Shell officials temporarily shut down the site. Shell was targeted again in early October at its Ft. Saskatchewan upgrader.

On
Sep. 30, activists canoed down the Athabasca River into a tar sands
facility operated by Suncor. They blocked a conveyor belt which moves
heavy oil, causing a temporary shutdown of Canada's second largest oil
sands mine. Suncor didn't respond to repeated requests for comment from
IPS.

Canada's tar sands will singlehandedly produce more
greenhouse gas emissions than Denmark, Ireland, Austria or Portugal by
2020 if the development continues expanding at its current rate,
according to a recent report written by award-winning business reporter
Andrew Nikiforuk. The tar sands already spew more greenhouse gas
emissions than Estonia or Lithuania.

"Companies in the tar
sands are secondary to our goal.
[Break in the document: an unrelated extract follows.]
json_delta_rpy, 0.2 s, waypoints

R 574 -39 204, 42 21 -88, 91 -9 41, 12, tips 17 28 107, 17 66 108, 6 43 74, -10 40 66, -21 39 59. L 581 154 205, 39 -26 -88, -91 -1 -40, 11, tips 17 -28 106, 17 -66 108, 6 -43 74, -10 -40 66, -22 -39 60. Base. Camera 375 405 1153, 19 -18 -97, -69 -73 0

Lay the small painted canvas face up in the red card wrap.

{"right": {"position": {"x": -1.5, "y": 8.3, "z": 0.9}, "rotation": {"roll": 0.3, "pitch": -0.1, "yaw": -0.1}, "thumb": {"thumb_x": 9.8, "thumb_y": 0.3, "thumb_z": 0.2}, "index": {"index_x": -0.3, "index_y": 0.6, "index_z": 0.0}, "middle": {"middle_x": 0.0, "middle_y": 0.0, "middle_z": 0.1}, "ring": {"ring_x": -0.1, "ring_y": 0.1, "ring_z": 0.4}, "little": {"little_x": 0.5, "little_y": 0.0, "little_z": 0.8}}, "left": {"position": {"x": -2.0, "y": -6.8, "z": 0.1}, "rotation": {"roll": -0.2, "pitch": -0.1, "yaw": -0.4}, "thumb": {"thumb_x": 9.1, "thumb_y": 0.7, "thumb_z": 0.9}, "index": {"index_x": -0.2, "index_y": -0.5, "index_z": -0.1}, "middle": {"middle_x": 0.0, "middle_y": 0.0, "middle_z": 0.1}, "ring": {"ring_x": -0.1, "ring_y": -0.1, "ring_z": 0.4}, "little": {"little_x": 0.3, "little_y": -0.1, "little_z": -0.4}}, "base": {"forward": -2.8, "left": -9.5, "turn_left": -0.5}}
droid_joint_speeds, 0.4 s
Our message was aimed at international
leaders, along with the prime minister in Canada," Cox told IPS.

"We
are going to continue to get our message out to an international
audience, with a focus now on [climate change negotiations in]
Copenhagen in mid-December," he said.

Rajendra Pachauri, head
of the U.N.'s Intergovernmental Panel on Climate Change (IPCC), made
headlines across Canada in September when he stated that the tar sands
should be shut down.

While recent civil disobedience raises
the stakes in Alberta itself, the main battles surrounding the tar
sands will be fought during international forums like Copenhagen and in
Washington, as U.S. consumers receive the lion's share of tar sands
imports.

California and Oregon have already passed low carbon
fuel standard laws, which effectively prohibit the importation of tar
sands oil. That worries some energy lobbyists in the U.S.

"Our
economy is completely dependent on fossil fuels," said Michael Whatley
from the Consumer Energy Alliance (CEA), a pro-tar sands lobby group
representing the transportation industry and oil producers based in
Houston, Texas.

"If you start taking oil based products off
the table before alternatives are ready for prime time, then you are
going to have catastrophic impacts for the economy," Whately told IPS.

The
CEA has been meeting with U.S. politicians, lobbying against low carbon
fuel standards and writing op-eds in support of the tar sands.

"Does
Canadian oil have more carbon in it than oil from the Middle East? No.
Does gasoline derived from Canadian oil emit more carbon dioxide than
gasoline from Middle East oil? Nope." wrote David Holt, the executive
director of CEA, in an op-ed for the Washington Examiner.

These
numbers contradict the standard scientific consensus and they are at
odds with what tar sands companies themselves are saying. Shell, for
example, says burning tar sands oil creates five to 15 percent more
greenhouse gas emissions than conventional crude.

Michael
Whatley couldn't directly comment on how CEA came to such conclusions
or why their numbers vastly differ from basic scientific norms for
calibrating emissions. The pro-tar sands lobbyist believes the
environmental movement has had "a tremendous head-start" in the battle
for hearts and minds but he is feeling "very upbeat" from talking to
U.S. consumers and politicians about the alleged benefits of tar sands
crude.

Back in Alberta, the provincial government's approach
to recent civil disobedience has rattled legal scholars, but
Greenpeace's David Cox isn't particularly surprised. "They [Alberta's
government] are unflinching boosters for dirty tar sands oil, they
invest tax dollars in selling it worldwide," said Cox.